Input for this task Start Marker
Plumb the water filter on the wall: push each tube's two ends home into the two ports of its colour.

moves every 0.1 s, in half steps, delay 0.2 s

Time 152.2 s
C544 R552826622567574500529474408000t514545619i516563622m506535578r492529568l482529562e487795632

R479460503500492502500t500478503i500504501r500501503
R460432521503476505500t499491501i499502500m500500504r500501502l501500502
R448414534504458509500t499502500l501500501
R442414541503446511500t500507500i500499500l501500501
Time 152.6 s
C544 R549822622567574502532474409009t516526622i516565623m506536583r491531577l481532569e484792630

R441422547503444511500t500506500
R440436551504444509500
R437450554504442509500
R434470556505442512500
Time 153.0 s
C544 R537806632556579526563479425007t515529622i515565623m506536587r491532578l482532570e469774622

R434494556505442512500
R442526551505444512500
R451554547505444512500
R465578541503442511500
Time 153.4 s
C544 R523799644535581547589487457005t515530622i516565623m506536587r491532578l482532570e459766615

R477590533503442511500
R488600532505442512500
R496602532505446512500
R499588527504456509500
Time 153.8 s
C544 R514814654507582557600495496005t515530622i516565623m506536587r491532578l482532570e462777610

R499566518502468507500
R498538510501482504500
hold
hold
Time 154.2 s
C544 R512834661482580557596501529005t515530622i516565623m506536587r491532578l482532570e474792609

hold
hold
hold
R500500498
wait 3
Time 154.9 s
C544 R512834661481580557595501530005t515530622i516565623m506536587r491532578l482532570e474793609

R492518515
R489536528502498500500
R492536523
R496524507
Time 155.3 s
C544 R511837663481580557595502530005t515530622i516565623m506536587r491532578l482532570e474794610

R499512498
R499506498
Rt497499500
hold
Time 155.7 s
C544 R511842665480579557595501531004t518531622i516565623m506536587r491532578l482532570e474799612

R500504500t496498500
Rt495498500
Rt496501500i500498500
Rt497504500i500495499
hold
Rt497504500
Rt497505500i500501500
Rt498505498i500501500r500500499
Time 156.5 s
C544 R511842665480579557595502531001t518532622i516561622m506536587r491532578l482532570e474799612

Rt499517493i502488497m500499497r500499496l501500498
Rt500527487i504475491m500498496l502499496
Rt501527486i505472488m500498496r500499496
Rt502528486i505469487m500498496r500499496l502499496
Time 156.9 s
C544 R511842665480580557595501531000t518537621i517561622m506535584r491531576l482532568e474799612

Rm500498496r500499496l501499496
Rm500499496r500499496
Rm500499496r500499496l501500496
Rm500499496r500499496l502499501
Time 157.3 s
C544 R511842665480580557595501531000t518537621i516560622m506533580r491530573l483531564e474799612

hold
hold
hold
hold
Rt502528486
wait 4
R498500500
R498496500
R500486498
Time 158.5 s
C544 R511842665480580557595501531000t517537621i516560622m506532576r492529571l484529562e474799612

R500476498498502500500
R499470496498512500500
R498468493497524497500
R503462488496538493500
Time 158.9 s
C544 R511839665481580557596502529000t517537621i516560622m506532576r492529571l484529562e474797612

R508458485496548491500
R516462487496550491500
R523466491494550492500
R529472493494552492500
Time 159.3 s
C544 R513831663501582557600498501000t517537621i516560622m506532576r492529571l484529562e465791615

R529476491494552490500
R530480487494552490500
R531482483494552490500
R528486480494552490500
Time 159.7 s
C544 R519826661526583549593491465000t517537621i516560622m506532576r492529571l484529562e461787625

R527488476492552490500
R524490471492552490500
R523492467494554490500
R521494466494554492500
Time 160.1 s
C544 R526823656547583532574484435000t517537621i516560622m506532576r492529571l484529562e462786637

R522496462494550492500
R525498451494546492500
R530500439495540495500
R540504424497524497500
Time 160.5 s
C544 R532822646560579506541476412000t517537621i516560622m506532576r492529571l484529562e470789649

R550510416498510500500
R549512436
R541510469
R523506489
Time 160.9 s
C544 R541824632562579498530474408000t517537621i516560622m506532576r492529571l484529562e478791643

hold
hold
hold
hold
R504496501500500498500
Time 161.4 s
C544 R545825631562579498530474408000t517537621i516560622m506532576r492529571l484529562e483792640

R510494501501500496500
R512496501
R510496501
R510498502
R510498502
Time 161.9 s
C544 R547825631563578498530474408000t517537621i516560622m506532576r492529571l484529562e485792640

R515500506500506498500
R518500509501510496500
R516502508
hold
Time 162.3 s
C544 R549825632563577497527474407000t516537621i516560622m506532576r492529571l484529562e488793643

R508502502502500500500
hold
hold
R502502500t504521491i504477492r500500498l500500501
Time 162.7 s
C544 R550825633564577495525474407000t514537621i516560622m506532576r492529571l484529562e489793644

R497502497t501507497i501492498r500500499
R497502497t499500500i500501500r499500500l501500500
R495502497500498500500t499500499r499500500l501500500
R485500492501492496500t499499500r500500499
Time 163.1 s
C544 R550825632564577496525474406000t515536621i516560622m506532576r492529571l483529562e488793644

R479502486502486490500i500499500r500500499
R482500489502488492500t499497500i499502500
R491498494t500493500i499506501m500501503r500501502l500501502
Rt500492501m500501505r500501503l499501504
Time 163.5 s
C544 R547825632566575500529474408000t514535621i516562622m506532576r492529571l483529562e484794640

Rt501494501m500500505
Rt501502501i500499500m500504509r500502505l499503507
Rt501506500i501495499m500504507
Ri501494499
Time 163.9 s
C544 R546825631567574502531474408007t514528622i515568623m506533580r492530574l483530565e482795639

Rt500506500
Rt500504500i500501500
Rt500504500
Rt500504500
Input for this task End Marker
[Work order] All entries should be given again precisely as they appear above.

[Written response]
Plumb the water filter on the wall: push each tube's two ends home into the two ports of its colour.

moves every 0.1 s, in half steps, delay 0.2 s

Time 152.2 s
C544 R552826622567574500529474408000t514545619i516563622m506535578r492529568l482529562e487795632

R479460503500492502500t500478503i500504501r500501503
R460432521503476505500t499491501i499502500m500500504r500501502l501500502
R448414534504458509500t499502500l501500501
R442414541503446511500t500507500i500499500l501500501
Time 152.6 s
C544 R549822622567574502532474409009t516526622i516565623m506536583r491531577l481532569e484792630

R441422547503444511500t500506500
R440436551504444509500
R437450554504442509500
R434470556505442512500
Time 153.0 s
C544 R537806632556579526563479425007t515529622i515565623m506536587r491532578l482532570e469774622

R434494556505442512500
R442526551505444512500
R451554547505444512500
R465578541503442511500
Time 153.4 s
C544 R523799644535581547589487457005t515530622i516565623m506536587r491532578l482532570e459766615

R477590533503442511500
R488600532505442512500
R496602532505446512500
R499588527504456509500
Time 153.8 s
C544 R514814654507582557600495496005t515530622i516565623m506536587r491532578l482532570e462777610

R499566518502468507500
R498538510501482504500
hold
hold
Time 154.2 s
C544 R512834661482580557596501529005t515530622i516565623m506536587r491532578l482532570e474792609

hold
hold
hold
R500500498
wait 3
Time 154.9 s
C544 R512834661481580557595501530005t515530622i516565623m506536587r491532578l482532570e474793609

R492518515
R489536528502498500500
R492536523
R496524507
Time 155.3 s
C544 R511837663481580557595502530005t515530622i516565623m506536587r491532578l482532570e474794610

R499512498
R499506498
Rt497499500
hold
Time 155.7 s
C544 R511842665480579557595501531004t518531622i516565623m506536587r491532578l482532570e474799612

R500504500t496498500
Rt495498500
Rt496501500i500498500
Rt497504500i500495499
hold
Rt497504500
Rt497505500i500501500
Rt498505498i500501500r500500499
Time 156.5 s
C544 R511842665480579557595502531001t518532622i516561622m506536587r491532578l482532570e474799612

Rt499517493i502488497m500499497r500499496l501500498
Rt500527487i504475491m500498496l502499496
Rt501527486i505472488m500498496r500499496
Rt502528486i505469487m500498496r500499496l502499496
Time 156.9 s
C544 R511842665480580557595501531000t518537621i517561622m506535584r491531576l482532568e474799612

Rm500498496r500499496l501499496
Rm500499496r500499496
Rm500499496r500499496l501500496
Rm500499496r500499496l502499501
Time 157.3 s
C544 R511842665480580557595501531000t518537621i516560622m506533580r491530573l483531564e474799612

hold
hold
hold
hold
Rt502528486
wait 4
R498500500
R498496500
R500486498
Time 158.5 s
C544 R511842665480580557595501531000t517537621i516560622m506532576r492529571l484529562e474799612

R500476498498502500500
R499470496498512500500
R498468493497524497500
R503462488496538493500
Time 158.9 s
C544 R511839665481580557596502529000t517537621i516560622m506532576r492529571l484529562e474797612

R508458485496548491500
R516462487496550491500
R523466491494550492500
R529472493494552492500
Time 159.3 s
C544 R513831663501582557600498501000t517537621i516560622m506532576r492529571l484529562e465791615

R529476491494552490500
R530480487494552490500
R531482483494552490500
R528486480494552490500
Time 159.7 s
C544 R519826661526583549593491465000t517537621i516560622m506532576r492529571l484529562e461787625

R527488476492552490500
R524490471492552490500
R523492467494554490500
R521494466494554492500
Time 160.1 s
C544 R526823656547583532574484435000t517537621i516560622m506532576r492529571l484529562e462786637

R522496462494550492500
R525498451494546492500
R530500439495540495500
R540504424497524497500
Time 160.5 s
C544 R532822646560579506541476412000t517537621i516560622m506532576r492529571l484529562e470789649

R550510416498510500500
R549512436
R541510469
R523506489
Time 160.9 s
C544 R541824632562579498530474408000t517537621i516560622m506532576r492529571l484529562e478791643

hold
hold
hold
hold
R504496501500500498500
Time 161.4 s
C544 R545825631562579498530474408000t517537621i516560622m506532576r492529571l484529562e483792640

R510494501501500496500
R512496501
R510496501
R510498502
R510498502
Time 161.9 s
C544 R547825631563578498530474408000t517537621i516560622m506532576r492529571l484529562e485792640

R515500506500506498500
R518500509501510496500
R516502508
hold
Time 162.3 s
C544 R549825632563577497527474407000t516537621i516560622m506532576r492529571l484529562e488793643

R508502502502500500500
hold
hold
R502502500t504521491i504477492r500500498l500500501
Time 162.7 s
C544 R550825633564577495525474407000t514537621i516560622m506532576r492529571l484529562e489793644

R497502497t501507497i501492498r500500499
R497502497t499500500i500501500r499500500l501500500
R495502497500498500500t499500499r499500500l501500500
R485500492501492496500t499499500r500500499
Time 163.1 s
C544 R550825632564577496525474406000t515536621i516560622m506532576r492529571l483529562e488793644

R479502486502486490500i500499500r500500499
R482500489502488492500t499497500i499502500
R491498494t500493500i499506501m500501503r500501502l500501502
Rt500492501m500501505r500501503l499501504
Time 163.5 s
C544 R547825632566575500529474408000t514535621i516562622m506532576r492529571l483529562e484794640

Rt501494501m500500505
Rt501502501i500499500m500504509r500502505l499503507
Rt501506500i501495499m500504507
Ri501494499
Time 163.9 s
C544 R546825631567574502531474408007t514528622i515568623m506533580r492530574l483530565e482795639

Rt500506500
Rt500504500i500501500
Rt500504500
Rt500504500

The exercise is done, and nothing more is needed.